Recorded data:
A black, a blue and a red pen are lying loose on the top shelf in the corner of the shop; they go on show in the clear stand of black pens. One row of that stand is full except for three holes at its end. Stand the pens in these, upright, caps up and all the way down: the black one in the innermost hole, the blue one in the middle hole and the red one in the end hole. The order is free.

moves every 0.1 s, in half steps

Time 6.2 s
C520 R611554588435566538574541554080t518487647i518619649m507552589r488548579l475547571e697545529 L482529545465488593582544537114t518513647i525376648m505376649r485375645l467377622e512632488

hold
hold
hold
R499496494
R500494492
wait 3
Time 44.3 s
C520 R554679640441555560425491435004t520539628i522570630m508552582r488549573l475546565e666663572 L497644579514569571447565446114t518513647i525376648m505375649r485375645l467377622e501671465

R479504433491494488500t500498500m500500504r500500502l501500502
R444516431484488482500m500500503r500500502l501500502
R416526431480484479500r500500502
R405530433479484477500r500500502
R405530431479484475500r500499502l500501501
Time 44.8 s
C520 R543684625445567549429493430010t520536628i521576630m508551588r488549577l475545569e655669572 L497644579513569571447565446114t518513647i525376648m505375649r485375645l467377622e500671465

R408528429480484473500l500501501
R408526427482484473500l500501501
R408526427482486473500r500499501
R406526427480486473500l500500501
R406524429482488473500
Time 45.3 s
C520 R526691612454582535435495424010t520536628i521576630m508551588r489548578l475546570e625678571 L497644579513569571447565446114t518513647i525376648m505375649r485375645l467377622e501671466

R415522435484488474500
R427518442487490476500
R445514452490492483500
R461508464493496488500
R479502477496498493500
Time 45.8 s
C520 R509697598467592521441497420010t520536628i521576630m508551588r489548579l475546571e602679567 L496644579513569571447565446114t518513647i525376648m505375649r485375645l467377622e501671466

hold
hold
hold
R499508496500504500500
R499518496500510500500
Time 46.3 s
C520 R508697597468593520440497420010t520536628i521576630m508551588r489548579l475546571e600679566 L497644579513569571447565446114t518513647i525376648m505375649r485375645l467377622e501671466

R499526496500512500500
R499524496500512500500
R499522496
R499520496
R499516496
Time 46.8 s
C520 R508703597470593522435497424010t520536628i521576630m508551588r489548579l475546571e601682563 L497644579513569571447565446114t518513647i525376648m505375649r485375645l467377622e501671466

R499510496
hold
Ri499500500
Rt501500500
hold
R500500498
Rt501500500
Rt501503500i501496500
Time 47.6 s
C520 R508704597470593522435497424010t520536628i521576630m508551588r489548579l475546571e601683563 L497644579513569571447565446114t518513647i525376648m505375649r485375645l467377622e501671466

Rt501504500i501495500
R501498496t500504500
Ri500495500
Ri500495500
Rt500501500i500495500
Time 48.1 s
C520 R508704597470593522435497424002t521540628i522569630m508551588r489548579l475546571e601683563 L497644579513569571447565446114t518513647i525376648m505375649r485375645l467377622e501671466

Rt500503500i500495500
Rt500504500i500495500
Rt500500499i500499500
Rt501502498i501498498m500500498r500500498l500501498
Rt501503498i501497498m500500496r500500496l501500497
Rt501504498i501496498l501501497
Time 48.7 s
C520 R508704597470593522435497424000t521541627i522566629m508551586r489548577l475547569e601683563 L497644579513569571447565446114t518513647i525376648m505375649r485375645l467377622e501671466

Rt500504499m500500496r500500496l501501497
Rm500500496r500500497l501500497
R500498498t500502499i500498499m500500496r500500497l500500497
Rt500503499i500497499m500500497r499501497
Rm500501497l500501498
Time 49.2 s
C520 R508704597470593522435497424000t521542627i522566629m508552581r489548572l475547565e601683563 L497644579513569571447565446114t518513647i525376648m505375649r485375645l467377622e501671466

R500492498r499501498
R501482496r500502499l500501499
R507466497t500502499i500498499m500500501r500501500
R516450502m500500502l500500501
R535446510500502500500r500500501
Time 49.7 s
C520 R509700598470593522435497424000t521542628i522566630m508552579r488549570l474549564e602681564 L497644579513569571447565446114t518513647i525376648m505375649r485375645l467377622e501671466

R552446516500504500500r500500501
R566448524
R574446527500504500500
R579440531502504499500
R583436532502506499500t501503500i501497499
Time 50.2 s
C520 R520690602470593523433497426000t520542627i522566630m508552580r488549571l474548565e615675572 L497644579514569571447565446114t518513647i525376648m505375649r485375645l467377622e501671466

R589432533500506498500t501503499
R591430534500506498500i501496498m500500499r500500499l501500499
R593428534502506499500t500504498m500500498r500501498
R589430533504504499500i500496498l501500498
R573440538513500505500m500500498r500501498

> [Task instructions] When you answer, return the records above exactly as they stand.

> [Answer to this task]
A black, a blue and a red pen are lying loose on the top shelf in the corner of the shop; they go on show in the clear stand of black pens. One row of that stand is full except for three holes at its end. Stand the pens in these, upright, caps up and all the way down: the black one in the innermost hole, the blue one in the middle hole and the red one in the end hole. The order is free.

moves every 0.1 s, in half steps

Time 6.2 s
C520 R611554588435566538574541554080t518487647i518619649m507552589r488548579l475547571e697545529 L482529545465488593582544537114t518513647i525376648m505376649r485375645l467377622e512632488

hold
hold
hold
R499496494
R500494492
wait 3
Time 44.3 s
C520 R554679640441555560425491435004t520539628i522570630m508552582r488549573l475546565e666663572 L497644579514569571447565446114t518513647i525376648m505375649r485375645l467377622e501671465

R479504433491494488500t500498500m500500504r500500502l501500502
R444516431484488482500m500500503r500500502l501500502
R416526431480484479500r500500502
R405530433479484477500r500500502
R405530431479484475500r500499502l500501501
Time 44.8 s
C520 R543684625445567549429493430010t520536628i521576630m508551588r488549577l475545569e655669572 L497644579513569571447565446114t518513647i525376648m505375649r485375645l467377622e500671465

R408528429480484473500l500501501
R408526427482484473500l500501501
R408526427482486473500r500499501
R406526427480486473500l500500501
R406524429482488473500
Time 45.3 s
C520 R526691612454582535435495424010t520536628i521576630m508551588r489548578l475546570e625678571 L497644579513569571447565446114t518513647i525376648m505375649r485375645l467377622e501671466

R415522435484488474500
R427518442487490476500
R445514452490492483500
R461508464493496488500
R479502477496498493500
Time 45.8 s
C520 R509697598467592521441497420010t520536628i521576630m508551588r489548579l475546571e602679567 L496644579513569571447565446114t518513647i525376648m505375649r485375645l467377622e501671466

hold
hold
hold
R499508496500504500500
R499518496500510500500
Time 46.3 s
C520 R508697597468593520440497420010t520536628i521576630m508551588r489548579l475546571e600679566 L497644579513569571447565446114t518513647i525376648m505375649r485375645l467377622e501671466

R499526496500512500500
R499524496500512500500
R499522496
R499520496
R499516496
Time 46.8 s
C520 R508703597470593522435497424010t520536628i521576630m508551588r489548579l475546571e601682563 L497644579513569571447565446114t518513647i525376648m505375649r485375645l467377622e501671466

R499510496
hold
Ri499500500
Rt501500500
hold
R500500498
Rt501500500
Rt501503500i501496500
Time 47.6 s
C520 R508704597470593522435497424010t520536628i521576630m508551588r489548579l475546571e601683563 L497644579513569571447565446114t518513647i525376648m505375649r485375645l467377622e501671466

Rt501504500i501495500
R501498496t500504500
Ri500495500
Ri500495500
Rt500501500i500495500
Time 48.1 s
C520 R508704597470593522435497424002t521540628i522569630m508551588r489548579l475546571e601683563 L497644579513569571447565446114t518513647i525376648m505375649r485375645l467377622e501671466

Rt500503500i500495500
Rt500504500i500495500
Rt500500499i500499500
Rt501502498i501498498m500500498r500500498l500501498
Rt501503498i501497498m500500496r500500496l501500497
Rt501504498i501496498l501501497
Time 48.7 s
C520 R508704597470593522435497424000t521541627i522566629m508551586r489548577l475547569e601683563 L497644579513569571447565446114t518513647i525376648m505375649r485375645l467377622e501671466

Rt500504499m500500496r500500496l501501497
Rm500500496r500500497l501500497
R500498498t500502499i500498499m500500496r500500497l500500497
Rt500503499i500497499m500500497r499501497
Rm500501497l500501498
Time 49.2 s
C520 R508704597470593522435497424000t521542627i522566629m508552581r489548572l475547565e601683563 L497644579513569571447565446114t518513647i525376648m505375649r485375645l467377622e501671466

R500492498r499501498
R501482496r500502499l500501499
R507466497t500502499i500498499m500500501r500501500
R516450502m500500502l500500501
R535446510500502500500r500500501
Time 49.7 s
C520 R509700598470593522435497424000t521542628i522566630m508552579r488549570l474549564e602681564 L497644579513569571447565446114t518513647i525376648m505375649r485375645l467377622e501671466

R552446516500504500500r500500501
R566448524
R574446527500504500500
R579440531502504499500
R583436532502506499500t501503500i501497499
Time 50.2 s
C520 R520690602470593523433497426000t520542627i522566630m508552580r488549571l474548565e615675572 L497644579514569571447565446114t518513647i525376648m505375649r485375645l467377622e501671466

R589432533500506498500t501503499
R591430534500506498500i501496498m500500499r500500499l501500499
R593428534502506499500t500504498m500500498r500501498
R589430533504504499500i500496498l501500498
R573440538513500505500m500500498r500501498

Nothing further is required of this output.